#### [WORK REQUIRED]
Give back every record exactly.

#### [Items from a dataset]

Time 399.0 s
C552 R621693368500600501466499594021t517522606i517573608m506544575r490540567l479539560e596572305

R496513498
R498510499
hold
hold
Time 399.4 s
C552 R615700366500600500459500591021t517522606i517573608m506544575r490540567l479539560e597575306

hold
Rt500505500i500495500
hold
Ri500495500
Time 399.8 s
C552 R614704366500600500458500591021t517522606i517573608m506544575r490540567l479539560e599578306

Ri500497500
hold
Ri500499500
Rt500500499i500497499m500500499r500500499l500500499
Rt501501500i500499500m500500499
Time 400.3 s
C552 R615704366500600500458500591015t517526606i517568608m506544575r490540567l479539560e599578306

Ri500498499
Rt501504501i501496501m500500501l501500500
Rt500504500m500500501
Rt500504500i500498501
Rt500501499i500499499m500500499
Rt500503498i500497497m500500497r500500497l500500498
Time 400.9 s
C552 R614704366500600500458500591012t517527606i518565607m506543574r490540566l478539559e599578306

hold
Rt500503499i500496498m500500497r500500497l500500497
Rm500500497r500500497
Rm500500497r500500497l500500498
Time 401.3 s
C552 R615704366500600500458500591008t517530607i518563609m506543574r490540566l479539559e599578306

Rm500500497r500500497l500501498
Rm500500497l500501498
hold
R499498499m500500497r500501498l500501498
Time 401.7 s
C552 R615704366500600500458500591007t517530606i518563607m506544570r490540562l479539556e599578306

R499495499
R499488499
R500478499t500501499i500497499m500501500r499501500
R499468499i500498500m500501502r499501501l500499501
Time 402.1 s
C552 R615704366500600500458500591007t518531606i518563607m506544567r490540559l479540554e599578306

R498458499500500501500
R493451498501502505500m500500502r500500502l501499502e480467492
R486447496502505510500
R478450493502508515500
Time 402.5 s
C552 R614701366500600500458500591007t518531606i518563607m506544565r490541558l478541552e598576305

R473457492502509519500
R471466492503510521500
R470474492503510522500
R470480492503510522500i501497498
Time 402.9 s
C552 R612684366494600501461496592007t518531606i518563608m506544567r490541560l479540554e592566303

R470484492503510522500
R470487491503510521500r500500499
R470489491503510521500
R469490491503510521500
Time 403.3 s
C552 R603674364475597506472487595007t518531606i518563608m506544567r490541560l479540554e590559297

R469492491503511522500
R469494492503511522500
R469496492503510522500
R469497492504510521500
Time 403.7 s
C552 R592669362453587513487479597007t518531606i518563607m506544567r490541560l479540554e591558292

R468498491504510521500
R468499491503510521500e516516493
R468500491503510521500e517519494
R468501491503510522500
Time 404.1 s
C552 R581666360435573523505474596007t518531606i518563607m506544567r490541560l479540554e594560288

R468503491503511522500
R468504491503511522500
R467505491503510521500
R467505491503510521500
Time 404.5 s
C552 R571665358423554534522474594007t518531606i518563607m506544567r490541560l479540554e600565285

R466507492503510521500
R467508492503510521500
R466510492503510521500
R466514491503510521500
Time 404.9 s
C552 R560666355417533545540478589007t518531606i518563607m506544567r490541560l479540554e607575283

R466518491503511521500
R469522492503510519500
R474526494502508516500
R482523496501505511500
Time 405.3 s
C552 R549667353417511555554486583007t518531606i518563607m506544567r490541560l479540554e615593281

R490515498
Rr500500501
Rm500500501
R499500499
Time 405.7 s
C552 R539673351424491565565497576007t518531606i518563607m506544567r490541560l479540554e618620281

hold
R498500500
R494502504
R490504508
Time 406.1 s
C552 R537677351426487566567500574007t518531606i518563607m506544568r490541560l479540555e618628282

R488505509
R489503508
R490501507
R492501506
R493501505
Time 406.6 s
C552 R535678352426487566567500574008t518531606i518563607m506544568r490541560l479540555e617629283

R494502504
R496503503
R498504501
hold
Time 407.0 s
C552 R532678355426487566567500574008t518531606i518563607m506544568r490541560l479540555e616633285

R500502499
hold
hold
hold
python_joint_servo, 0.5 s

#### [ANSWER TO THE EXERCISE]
Time 399.0 s
C552 R621693368500600501466499594021t517522606i517573608m506544575r490540567l479539560e596572305

R496513498
R498510499
hold
hold
Time 399.4 s
C552 R615700366500600500459500591021t517522606i517573608m506544575r490540567l479539560e597575306

hold
Rt500505500i500495500
hold
Ri500495500
Time 399.8 s
C552 R614704366500600500458500591021t517522606i517573608m506544575r490540567l479539560e599578306

Ri500497500
hold
Ri500499500
Rt500500499i500497499m500500499r500500499l500500499
Rt501501500i500499500m500500499
Time 400.3 s
C552 R615704366500600500458500591015t517526606i517568608m506544575r490540567l479539560e599578306

Ri500498499
Rt501504501i501496501m500500501l501500500
Rt500504500m500500501
Rt500504500i500498501
Rt500501499i500499499m500500499
Rt500503498i500497497m500500497r500500497l500500498
Time 400.9 s
C552 R614704366500600500458500591012t517527606i518565607m506543574r490540566l478539559e599578306

hold
Rt500503499i500496498m500500497r500500497l500500497
Rm500500497r500500497
Rm500500497r500500497l500500498
Time 401.3 s
C552 R615704366500600500458500591008t517530607i518563609m506543574r490540566l479539559e599578306

Rm500500497r500500497l500501498
Rm500500497l500501498
hold
R499498499m500500497r500501498l500501498
Time 401.7 s
C552 R615704366500600500458500591007t517530606i518563607m506544570r490540562l479539556e599578306

R499495499
R499488499
R500478499t500501499i500497499m500501500r499501500
R499468499i500498500m500501502r499501501l500499501
Time 402.1 s
C552 R615704366500600500458500591007t518531606i518563607m506544567r490540559l479540554e599578306

R498458499500500501500
R493451498501502505500m500500502r500500502l501499502e480467492
R486447496502505510500
R478450493502508515500
Time 402.5 s
C552 R614701366500600500458500591007t518531606i518563607m506544565r490541558l478541552e598576305

R473457492502509519500
R471466492503510521500
R470474492503510522500
R470480492503510522500i501497498
Time 402.9 s
C552 R612684366494600501461496592007t518531606i518563608m506544567r490541560l479540554e592566303

R470484492503510522500
R470487491503510521500r500500499
R470489491503510521500
R469490491503510521500
Time 403.3 s
C552 R603674364475597506472487595007t518531606i518563608m506544567r490541560l479540554e590559297

R469492491503511522500
R469494492503511522500
R469496492503510522500
R469497492504510521500
Time 403.7 s
C552 R592669362453587513487479597007t518531606i518563607m506544567r490541560l479540554e591558292

R468498491504510521500
R468499491503510521500e516516493
R468500491503510521500e517519494
R468501491503510522500
Time 404.1 s
C552 R581666360435573523505474596007t518531606i518563607m506544567r490541560l479540554e594560288

R468503491503511522500
R468504491503511522500
R467505491503510521500
R467505491503510521500
Time 404.5 s
C552 R571665358423554534522474594007t518531606i518563607m506544567r490541560l479540554e600565285

R466507492503510521500
R467508492503510521500
R466510492503510521500
R466514491503510521500
Time 404.9 s
C552 R560666355417533545540478589007t518531606i518563607m506544567r490541560l479540554e607575283

R466518491503511521500
R469522492503510519500
R474526494502508516500
R482523496501505511500
Time 405.3 s
C552 R549667353417511555554486583007t518531606i518563607m506544567r490541560l479540554e615593281

R490515498
Rr500500501
Rm500500501
R499500499
Time 405.7 s
C552 R539673351424491565565497576007t518531606i518563607m506544567r490541560l479540554e618620281

hold
R498500500
R494502504
R490504508
Time 406.1 s
C552 R537677351426487566567500574007t518531606i518563607m506544568r490541560l479540555e618628282

R488505509
R489503508
R490501507
R492501506
R493501505
Time 406.6 s
C552 R535678352426487566567500574008t518531606i518563607m506544568r490541560l479540555e617629283

R494502504
R496503503
R498504501
hold
Time 407.0 s
C552 R532678355426487566567500574008t518531606i518563607m506544568r490541560l479540555e616633285

R500502499
hold
hold
hold
python_joint_servo, 0.5 s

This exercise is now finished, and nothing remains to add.